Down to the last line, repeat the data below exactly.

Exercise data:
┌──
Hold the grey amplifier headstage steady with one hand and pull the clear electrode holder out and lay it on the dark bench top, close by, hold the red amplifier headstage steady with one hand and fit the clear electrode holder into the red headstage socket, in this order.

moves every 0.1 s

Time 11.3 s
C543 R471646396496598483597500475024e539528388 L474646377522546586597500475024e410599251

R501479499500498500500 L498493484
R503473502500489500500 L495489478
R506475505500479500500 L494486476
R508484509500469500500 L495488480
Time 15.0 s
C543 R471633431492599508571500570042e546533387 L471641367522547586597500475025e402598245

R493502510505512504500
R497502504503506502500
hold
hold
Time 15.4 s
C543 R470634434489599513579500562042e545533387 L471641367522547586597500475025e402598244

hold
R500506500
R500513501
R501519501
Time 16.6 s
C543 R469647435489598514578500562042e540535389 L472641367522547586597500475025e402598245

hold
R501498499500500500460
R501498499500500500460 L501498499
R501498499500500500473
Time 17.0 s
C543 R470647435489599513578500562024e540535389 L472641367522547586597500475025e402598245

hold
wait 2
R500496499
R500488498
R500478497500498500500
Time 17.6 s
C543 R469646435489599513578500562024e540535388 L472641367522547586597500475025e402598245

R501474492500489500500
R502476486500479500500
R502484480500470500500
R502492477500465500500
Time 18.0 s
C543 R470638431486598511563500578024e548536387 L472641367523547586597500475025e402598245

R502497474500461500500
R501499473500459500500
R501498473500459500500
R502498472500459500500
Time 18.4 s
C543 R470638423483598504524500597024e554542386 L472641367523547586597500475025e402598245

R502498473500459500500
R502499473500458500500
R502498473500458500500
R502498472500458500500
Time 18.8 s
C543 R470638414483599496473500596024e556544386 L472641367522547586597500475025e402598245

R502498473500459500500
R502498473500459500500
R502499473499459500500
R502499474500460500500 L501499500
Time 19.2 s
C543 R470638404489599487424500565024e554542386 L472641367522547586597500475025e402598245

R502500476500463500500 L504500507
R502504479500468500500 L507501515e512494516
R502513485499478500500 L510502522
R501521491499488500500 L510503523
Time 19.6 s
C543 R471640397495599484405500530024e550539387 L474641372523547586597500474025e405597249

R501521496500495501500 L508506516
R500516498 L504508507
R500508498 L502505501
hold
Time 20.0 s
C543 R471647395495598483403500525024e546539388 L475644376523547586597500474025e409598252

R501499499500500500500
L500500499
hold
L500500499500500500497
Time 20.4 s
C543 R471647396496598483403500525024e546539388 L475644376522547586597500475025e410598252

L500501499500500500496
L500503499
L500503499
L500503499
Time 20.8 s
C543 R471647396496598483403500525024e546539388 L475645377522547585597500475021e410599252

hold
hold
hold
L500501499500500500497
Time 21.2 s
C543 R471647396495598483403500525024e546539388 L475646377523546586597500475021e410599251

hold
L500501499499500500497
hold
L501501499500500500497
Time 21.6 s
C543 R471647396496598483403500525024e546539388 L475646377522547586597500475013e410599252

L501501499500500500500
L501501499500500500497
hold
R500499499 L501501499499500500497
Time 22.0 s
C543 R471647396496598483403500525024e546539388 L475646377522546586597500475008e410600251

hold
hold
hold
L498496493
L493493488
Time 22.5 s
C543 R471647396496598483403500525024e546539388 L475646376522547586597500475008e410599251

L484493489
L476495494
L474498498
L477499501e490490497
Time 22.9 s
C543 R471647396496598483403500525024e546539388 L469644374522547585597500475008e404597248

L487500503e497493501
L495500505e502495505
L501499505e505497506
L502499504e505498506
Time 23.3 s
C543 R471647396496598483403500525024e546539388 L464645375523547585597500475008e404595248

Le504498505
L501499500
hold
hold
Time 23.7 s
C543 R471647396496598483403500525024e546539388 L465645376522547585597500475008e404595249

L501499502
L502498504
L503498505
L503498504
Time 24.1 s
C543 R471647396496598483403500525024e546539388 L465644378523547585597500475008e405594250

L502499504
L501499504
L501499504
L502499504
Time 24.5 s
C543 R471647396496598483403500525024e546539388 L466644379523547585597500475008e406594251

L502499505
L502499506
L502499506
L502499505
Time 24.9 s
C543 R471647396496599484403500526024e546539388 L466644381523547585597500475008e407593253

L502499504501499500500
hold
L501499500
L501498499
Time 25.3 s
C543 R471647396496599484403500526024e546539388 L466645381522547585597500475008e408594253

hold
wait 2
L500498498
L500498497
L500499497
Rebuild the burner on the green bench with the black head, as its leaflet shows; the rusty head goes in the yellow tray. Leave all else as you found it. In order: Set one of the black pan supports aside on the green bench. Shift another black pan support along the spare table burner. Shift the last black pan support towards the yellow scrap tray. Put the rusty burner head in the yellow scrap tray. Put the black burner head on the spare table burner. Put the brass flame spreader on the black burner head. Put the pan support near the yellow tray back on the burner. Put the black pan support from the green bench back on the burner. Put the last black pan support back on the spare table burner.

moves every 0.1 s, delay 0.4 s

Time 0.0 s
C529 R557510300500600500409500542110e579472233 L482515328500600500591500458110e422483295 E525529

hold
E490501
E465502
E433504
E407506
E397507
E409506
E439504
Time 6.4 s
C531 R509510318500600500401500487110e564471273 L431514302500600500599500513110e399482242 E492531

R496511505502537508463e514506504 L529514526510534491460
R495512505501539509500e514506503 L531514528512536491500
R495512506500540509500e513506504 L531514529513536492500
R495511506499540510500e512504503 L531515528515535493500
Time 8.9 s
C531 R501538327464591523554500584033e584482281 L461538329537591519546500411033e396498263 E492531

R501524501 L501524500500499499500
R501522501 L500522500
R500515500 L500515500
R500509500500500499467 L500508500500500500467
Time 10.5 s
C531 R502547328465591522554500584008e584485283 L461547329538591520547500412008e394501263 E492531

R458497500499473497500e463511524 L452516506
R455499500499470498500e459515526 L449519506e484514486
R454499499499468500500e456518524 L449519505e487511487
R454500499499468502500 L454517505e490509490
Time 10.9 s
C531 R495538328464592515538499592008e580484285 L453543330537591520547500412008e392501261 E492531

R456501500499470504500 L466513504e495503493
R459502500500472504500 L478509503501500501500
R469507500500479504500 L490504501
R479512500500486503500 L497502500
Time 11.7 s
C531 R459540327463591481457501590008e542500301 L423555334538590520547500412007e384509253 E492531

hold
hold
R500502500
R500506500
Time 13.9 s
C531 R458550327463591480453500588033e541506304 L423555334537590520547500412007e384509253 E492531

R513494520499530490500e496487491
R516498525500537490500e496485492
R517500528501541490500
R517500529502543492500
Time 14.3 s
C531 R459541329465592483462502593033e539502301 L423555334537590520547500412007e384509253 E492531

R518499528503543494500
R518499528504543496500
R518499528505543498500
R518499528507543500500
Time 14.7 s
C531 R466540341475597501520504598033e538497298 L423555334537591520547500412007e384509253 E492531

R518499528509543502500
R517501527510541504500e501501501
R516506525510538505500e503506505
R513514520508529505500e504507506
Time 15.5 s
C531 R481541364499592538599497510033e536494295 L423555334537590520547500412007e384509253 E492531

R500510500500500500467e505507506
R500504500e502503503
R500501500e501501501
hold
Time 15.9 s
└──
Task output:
Hold the grey amplifier headstage steady with one hand and pull the clear electrode holder out and lay it on the dark bench top, close by, hold the red amplifier headstage steady with one hand and fit the clear electrode holder into the red headstage socket, in this order.

moves every 0.1 s

Time 11.3 s
C543 R471646396496598483597500475024e539528388 L474646377522546586597500475024e410599251

R501479499500498500500 L498493484
R503473502500489500500 L495489478
R506475505500479500500 L494486476
R508484509500469500500 L495488480
Time 15.0 s
C543 R471633431492599508571500570042e546533387 L471641367522547586597500475025e402598245

R493502510505512504500
R497502504503506502500
hold
hold
Time 15.4 s
C543 R470634434489599513579500562042e545533387 L471641367522547586597500475025e402598244

hold
R500506500
R500513501
R501519501
Time 16.6 s
C543 R469647435489598514578500562042e540535389 L472641367522547586597500475025e402598245

hold
R501498499500500500460
R501498499500500500460 L501498499
R501498499500500500473
Time 17.0 s
C543 R470647435489599513578500562024e540535389 L472641367522547586597500475025e402598245

hold
wait 2
R500496499
R500488498
R500478497500498500500
Time 17.6 s
C543 R469646435489599513578500562024e540535388 L472641367522547586597500475025e402598245

R501474492500489500500
R502476486500479500500
R502484480500470500500
R502492477500465500500
Time 18.0 s
C543 R470638431486598511563500578024e548536387 L472641367523547586597500475025e402598245

R502497474500461500500
R501499473500459500500
R501498473500459500500
R502498472500459500500
Time 18.4 s
C543 R470638423483598504524500597024e554542386 L472641367523547586597500475025e402598245

R502498473500459500500
R502499473500458500500
R502498473500458500500
R502498472500458500500
Time 18.8 s
C543 R470638414483599496473500596024e556544386 L472641367522547586597500475025e402598245

R502498473500459500500
R502498473500459500500
R502499473499459500500
R502499474500460500500 L501499500
Time 19.2 s
C543 R470638404489599487424500565024e554542386 L472641367522547586597500475025e402598245

R502500476500463500500 L504500507
R502504479500468500500 L507501515e512494516
R502513485499478500500 L510502522
R501521491499488500500 L510503523
Time 19.6 s
C543 R471640397495599484405500530024e550539387 L474641372523547586597500474025e405597249

R501521496500495501500 L508506516
R500516498 L504508507
R500508498 L502505501
hold
Time 20.0 s
C543 R471647395495598483403500525024e546539388 L475644376523547586597500474025e409598252

R501499499500500500500
L500500499
hold
L500500499500500500497
Time 20.4 s
C543 R471647396496598483403500525024e546539388 L475644376522547586597500475025e410598252

L500501499500500500496
L500503499
L500503499
L500503499
Time 20.8 s
C543 R471647396496598483403500525024e546539388 L475645377522547585597500475021e410599252

hold
hold
hold
L500501499500500500497
Time 21.2 s
C543 R471647396495598483403500525024e546539388 L475646377523546586597500475021e410599251

hold
L500501499499500500497
hold
L501501499500500500497
Time 21.6 s
C543 R471647396496598483403500525024e546539388 L475646377522547586597500475013e410599252

L501501499500500500500
L501501499500500500497
hold
R500499499 L501501499499500500497
Time 22.0 s
C543 R471647396496598483403500525024e546539388 L475646377522546586597500475008e410600251

hold
hold
hold
L498496493
L493493488
Time 22.5 s
C543 R471647396496598483403500525024e546539388 L475646376522547586597500475008e410599251

L484493489
L476495494
L474498498
L477499501e490490497
Time 22.9 s
C543 R471647396496598483403500525024e546539388 L469644374522547585597500475008e404597248

L487500503e497493501
L495500505e502495505
L501499505e505497506
L502499504e505498506
Time 23.3 s
C543 R471647396496598483403500525024e546539388 L464645375523547585597500475008e404595248

Le504498505
L501499500
hold
hold
Time 23.7 s
C543 R471647396496598483403500525024e546539388 L465645376522547585597500475008e404595249

L501499502
L502498504
L503498505
L503498504
Time 24.1 s
C543 R471647396496598483403500525024e546539388 L465644378523547585597500475008e405594250

L502499504
L501499504
L501499504
L502499504
Time 24.5 s
C543 R471647396496598483403500525024e546539388 L466644379523547585597500475008e406594251

L502499505
L502499506
L502499506
L502499505
Time 24.9 s
C543 R471647396496599484403500526024e546539388 L466644381523547585597500475008e407593253

L502499504501499500500
hold
L501499500
L501498499
Time 25.3 s
C543 R471647396496599484403500526024e546539388 L466645381522547585597500475008e408594253

hold
wait 2
L500498498
L500498497
L500499497
Rebuild the burner on the green bench with the black head, as its leaflet shows; the rusty head goes in the yellow tray. Leave all else as you found it. In order: Set one of the black pan supports aside on the green bench. Shift another black pan support along the spare table burner. Shift the last black pan support towards the yellow scrap tray. Put the rusty burner head in the yellow scrap tray. Put the black burner head on the spare table burner. Put the brass flame spreader on the black burner head. Put the pan support near the yellow tray back on the burner. Put the black pan support from the green bench back on the burner. Put the last black pan support back on the spare table burner.

moves every 0.1 s, delay 0.4 s

Time 0.0 s
C529 R557510300500600500409500542110e579472233 L482515328500600500591500458110e422483295 E525529

hold
E490501
E465502
E433504
E407506
E397507
E409506
E439504
Time 6.4 s
C531 R509510318500600500401500487110e564471273 L431514302500600500599500513110e399482242 E492531

R496511505502537508463e514506504 L529514526510534491460
R495512505501539509500e514506503 L531514528512536491500
R495512506500540509500e513506504 L531514529513536492500
R495511506499540510500e512504503 L531515528515535493500
Time 8.9 s
C531 R501538327464591523554500584033e584482281 L461538329537591519546500411033e396498263 E492531

R501524501 L501524500500499499500
R501522501 L500522500
R500515500 L500515500
R500509500500500499467 L500508500500500500467
Time 10.5 s
C531 R502547328465591522554500584008e584485283 L461547329538591520547500412008e394501263 E492531

R458497500499473497500e463511524 L452516506
R455499500499470498500e459515526 L449519506e484514486
R454499499499468500500e456518524 L449519505e487511487
R454500499499468502500 L454517505e490509490
Time 10.9 s
C531 R495538328464592515538499592008e580484285 L453543330537591520547500412008e392501261 E492531

R456501500499470504500 L466513504e495503493
R459502500500472504500 L478509503501500501500
R469507500500479504500 L490504501
R479512500500486503500 L497502500
Time 11.7 s
C531 R459540327463591481457501590008e542500301 L423555334538590520547500412007e384509253 E492531

hold
hold
R500502500
R500506500
Time 13.9 s
C531 R458550327463591480453500588033e541506304 L423555334537590520547500412007e384509253 E492531

R513494520499530490500e496487491
R516498525500537490500e496485492
R517500528501541490500
R517500529502543492500
Time 14.3 s
C531 R459541329465592483462502593033e539502301 L423555334537590520547500412007e384509253 E492531

R518499528503543494500
R518499528504543496500
R518499528505543498500
R518499528507543500500
Time 14.7 s
C531 R466540341475597501520504598033e538497298 L423555334537591520547500412007e384509253 E492531

R518499528509543502500
R517501527510541504500e501501501
R516506525510538505500e503506505
R513514520508529505500e504507506
Time 15.5 s
C531 R481541364499592538599497510033e536494295 L423555334537590520547500412007e384509253 E492531

R500510500500500500467e505507506
R500504500e502503503
R500501500e501501501
hold
Time 15.9 s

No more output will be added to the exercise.